A regulamentação pode ser tanto restritiva como liberal.

Regulamentação restritiva: Uruguai Partindo do pressuposto de que seria melhor e mais seguro vender cannabis legalmente do que permitir ao crime organizado administrar o mercado, o Uruguai (3,3 milhões de habitantes, com estimados 120 mil usuários de cannabis) foi o primeiro país do mundo a se desviar abertamente do regime mundial de proibição, legalizando formalmente a produção e a venda de maconha em dezembro de 2013. A Lei 19.172 revogou formalmente a proibição de cannabis e introduziu um sistema de regulamentação restritiva. Declarando que “o Estado assumirá o controle das atividades de regulamentação, importação, exportação, plantio, cultivo, colheita, produção, aquisição a qualquer título, armazenamento, comercialização e distribuição da cannabis e seus derivados”, a nova lei estabeleceu um monopólio estatal sobre a cannabis, a ser gerido pelo Ministério da Saúde e seu Instituto de Regulação e Controle da Cannabis (IRCCA). O IRCCA agora concede licenças a produtores privados de maconha em grande escala, em local secreto, para colheita anual máxima de 22 toneladas, regula a distribuição da maconha com controle de preço de aproximadamente um dólar por grama (o governo não cobra impostos sobre o valor agregado), e autoriza às farmácias a instalar software de identificação biométrica do consumidor, assim como também a instalar caixas de proteção para armazenar os dois quilos máximos de maconha que a cada farmácia é permitido manter em estoque. Os consumidores podem portar até 40 gramas para uso próprio, e podem plantar até seis pés em suas residências. Podem ser formados clubes canábicos de até 45 pessoas, autorizados a plantar até 99 pés, desde que não vendam sua colheita. Pessoas que querem vender (até 10 gramas por semana) devem se registrar no governo. Atividades ilegais permanecem puníveis com prisão, que variam de um mínimo de 12 a 20 meses a um máximo de 4 a 8 anos.

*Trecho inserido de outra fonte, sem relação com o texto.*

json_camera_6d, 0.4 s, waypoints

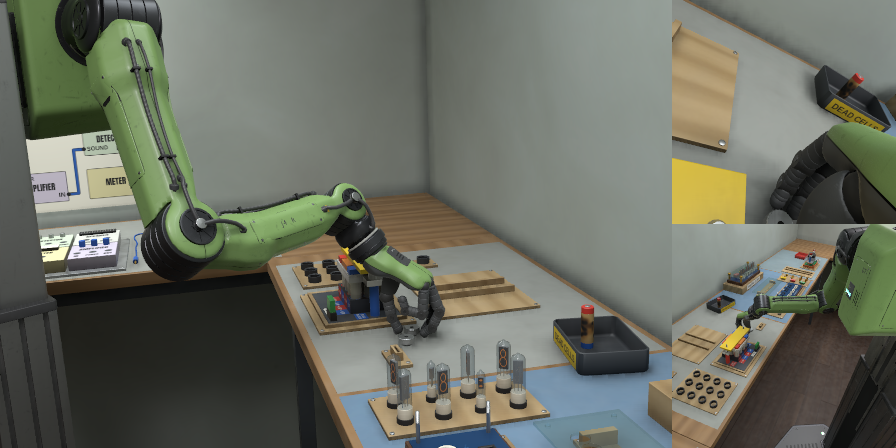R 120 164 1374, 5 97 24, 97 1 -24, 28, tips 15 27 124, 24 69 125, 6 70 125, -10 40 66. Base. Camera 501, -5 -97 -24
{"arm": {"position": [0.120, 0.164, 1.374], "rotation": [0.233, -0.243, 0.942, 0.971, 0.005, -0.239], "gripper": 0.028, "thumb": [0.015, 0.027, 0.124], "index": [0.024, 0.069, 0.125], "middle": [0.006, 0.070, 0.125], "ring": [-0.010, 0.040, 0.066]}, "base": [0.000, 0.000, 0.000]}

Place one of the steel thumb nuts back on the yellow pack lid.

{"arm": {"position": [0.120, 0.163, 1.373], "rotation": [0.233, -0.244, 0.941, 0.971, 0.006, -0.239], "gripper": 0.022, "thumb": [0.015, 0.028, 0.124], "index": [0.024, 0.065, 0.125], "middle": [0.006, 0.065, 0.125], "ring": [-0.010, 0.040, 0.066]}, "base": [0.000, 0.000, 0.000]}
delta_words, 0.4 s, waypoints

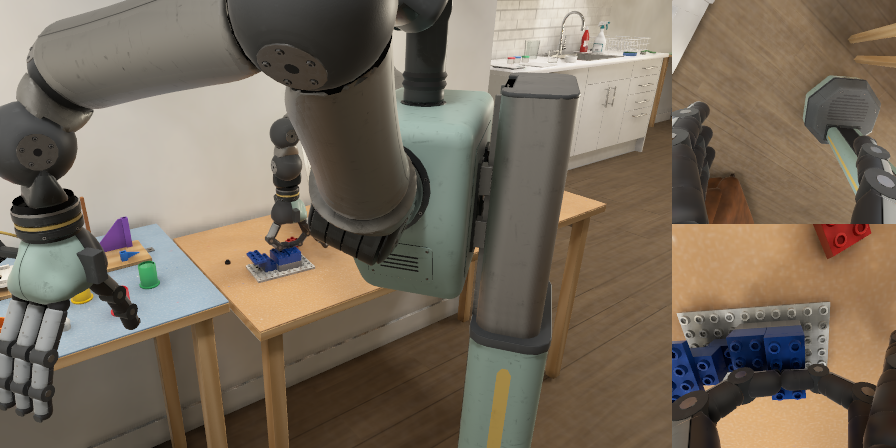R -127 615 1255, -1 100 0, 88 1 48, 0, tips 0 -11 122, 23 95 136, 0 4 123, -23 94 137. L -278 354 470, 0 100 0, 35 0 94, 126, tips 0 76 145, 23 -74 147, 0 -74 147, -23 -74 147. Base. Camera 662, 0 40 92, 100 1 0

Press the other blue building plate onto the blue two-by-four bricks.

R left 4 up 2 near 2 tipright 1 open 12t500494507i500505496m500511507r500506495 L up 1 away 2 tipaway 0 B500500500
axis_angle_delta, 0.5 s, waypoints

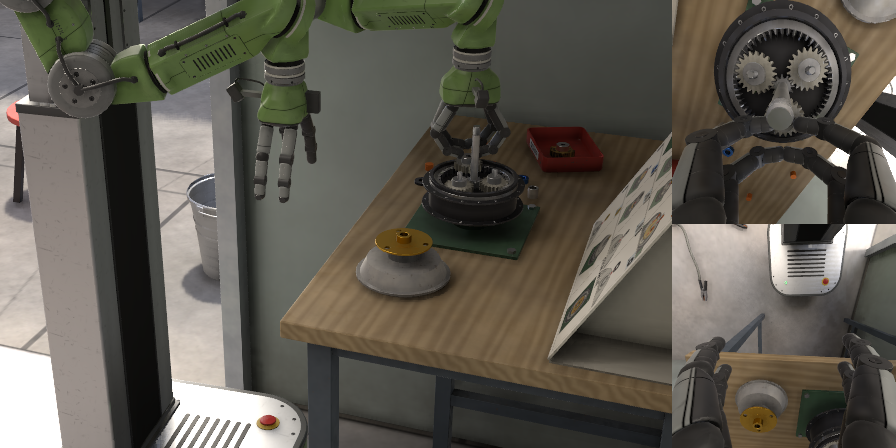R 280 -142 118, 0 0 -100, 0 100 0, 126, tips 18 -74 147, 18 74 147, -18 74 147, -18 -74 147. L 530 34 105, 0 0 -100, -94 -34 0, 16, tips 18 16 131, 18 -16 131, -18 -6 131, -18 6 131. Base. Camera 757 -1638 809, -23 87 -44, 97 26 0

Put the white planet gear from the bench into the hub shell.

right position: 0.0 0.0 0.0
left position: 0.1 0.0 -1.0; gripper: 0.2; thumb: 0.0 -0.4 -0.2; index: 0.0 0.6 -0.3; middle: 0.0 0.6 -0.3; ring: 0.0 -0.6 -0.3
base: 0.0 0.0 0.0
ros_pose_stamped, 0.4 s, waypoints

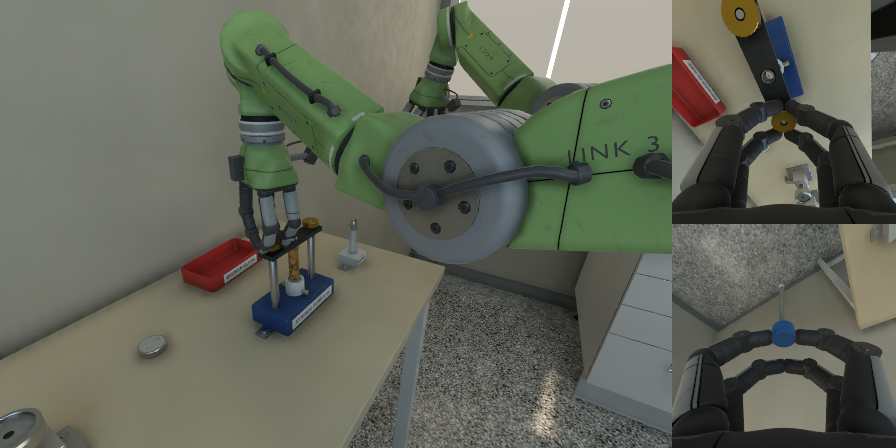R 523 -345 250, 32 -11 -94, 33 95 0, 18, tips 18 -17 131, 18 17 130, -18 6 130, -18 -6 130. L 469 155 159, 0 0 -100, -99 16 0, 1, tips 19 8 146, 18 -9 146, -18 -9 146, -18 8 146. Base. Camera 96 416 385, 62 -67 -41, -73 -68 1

Regulamentação liberal Uma regulamentação liberal não exigiria que os potenciais compradores de drogas se registrassem junto ao governo, e trataria os produtores e distribuidores de drogas ilícitas da mesma forma como são tratados os produtores e distribuidores de drogas lícitas hoje em dia, i.e., não limitaria os pontos de venda às farmácias (assim como não se compra bebidas alcoólicas ou cigarros em farmácias), e o tratamento jurídico e econômico dos empresários também não seria muito diferente do concedido às indústrias do álcool e do cigarro. Em alguns países ocidentais há algo como uma normalização do consumo da cannabis, com a droga cada vez mais integrada na vida cotidiana, e com os ambientes sociais e jurídicos se adaptando a esse fato. Uma análise da mudança no status legal da cannabis mostra que – enquanto não se vislumbra uma total regulamentação liberal, que pode nunca acontecer – alterações em vários Estados dos EUA, como Colorado, Califórnia, Nevada e Massachusetts, parecem tender mais a uma regulamentação liberal do que restritiva. Semelhante à mudança de julgamento moral com relação aos direitos (casamento) dos homossexuais e gays, a atitude pública frente aos usuários de maconha parece ter mudado para uma de maior tolerância: • Depois de uma onda de criminalização entre 1913 e 1933 (com o Texas permitindo a prisão perpétua por posse de cannabis em 1931) e a primeira onda de descriminalização entre 1973 e 1978 (quando alguns Estados como a Califórnia, Nova York, Ohio, e inclusive Texas, rebaixaram os delitos relacionados a cannabis de crime para contravenção), a maconha foi permitida para o tratamento do glaucoma e dos efeitos colaterais da quimioterapia no Novo México e na Virgínia (1978, 1979), anunciando uma onda de legalização da maconha medicinal em 25 Estados de 1996 a 2016. Finalmente, o Colorado foi o primeiro Estado a votar a favor da maconha recreacional em 2012 (abrindo as primeiras cinco lojas de cannabis legalizadas em 2014), no que foi seguido por mais sete Estados até 2016.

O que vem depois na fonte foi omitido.